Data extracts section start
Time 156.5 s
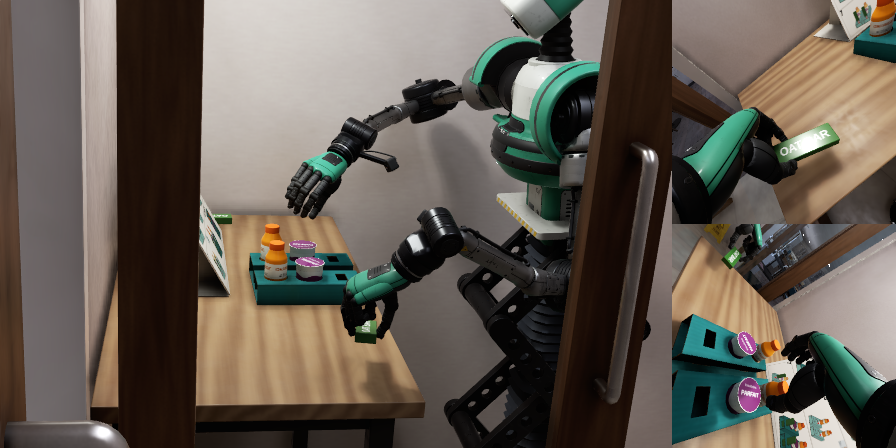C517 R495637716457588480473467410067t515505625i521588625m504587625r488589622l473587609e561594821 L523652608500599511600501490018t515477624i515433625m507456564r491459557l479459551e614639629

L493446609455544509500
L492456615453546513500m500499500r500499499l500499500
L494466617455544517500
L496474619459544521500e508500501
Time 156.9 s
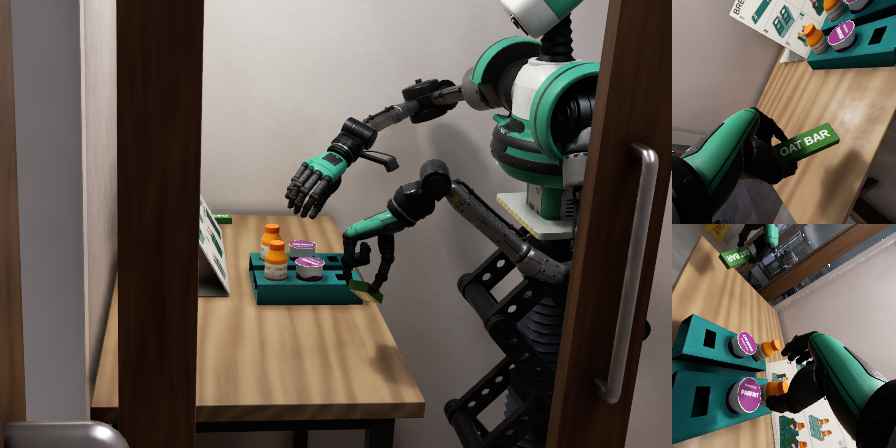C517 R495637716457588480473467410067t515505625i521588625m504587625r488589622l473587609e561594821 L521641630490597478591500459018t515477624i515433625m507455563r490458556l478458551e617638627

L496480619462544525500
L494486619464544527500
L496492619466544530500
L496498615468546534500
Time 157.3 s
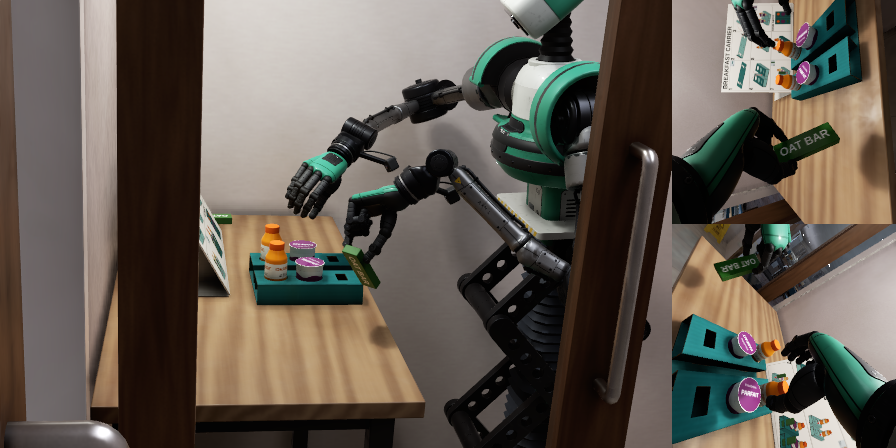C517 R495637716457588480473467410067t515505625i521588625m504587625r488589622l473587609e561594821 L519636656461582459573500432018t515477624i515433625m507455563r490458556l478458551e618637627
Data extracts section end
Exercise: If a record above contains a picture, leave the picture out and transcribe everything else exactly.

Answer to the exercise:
Time 156.5 s
C517 R495637716457588480473467410067t515505625i521588625m504587625r488589622l473587609e561594821 L523652608500599511600501490018t515477624i515433625m507456564r491459557l479459551e614639629

L493446609455544509500
L492456615453546513500m500499500r500499499l500499500
L494466617455544517500
L496474619459544521500e508500501
Time 156.9 s
C517 R495637716457588480473467410067t515505625i521588625m504587625r488589622l473587609e561594821 L521641630490597478591500459018t515477624i515433625m507455563r490458556l478458551e617638627

L496480619462544525500
L494486619464544527500
L496492619466544530500
L496498615468546534500
Time 157.3 s
C517 R495637716457588480473467410067t515505625i521588625m504587625r488589622l473587609e561594821 L519636656461582459573500432018t515477624i515433625m507455563r490458556l478458551e618637627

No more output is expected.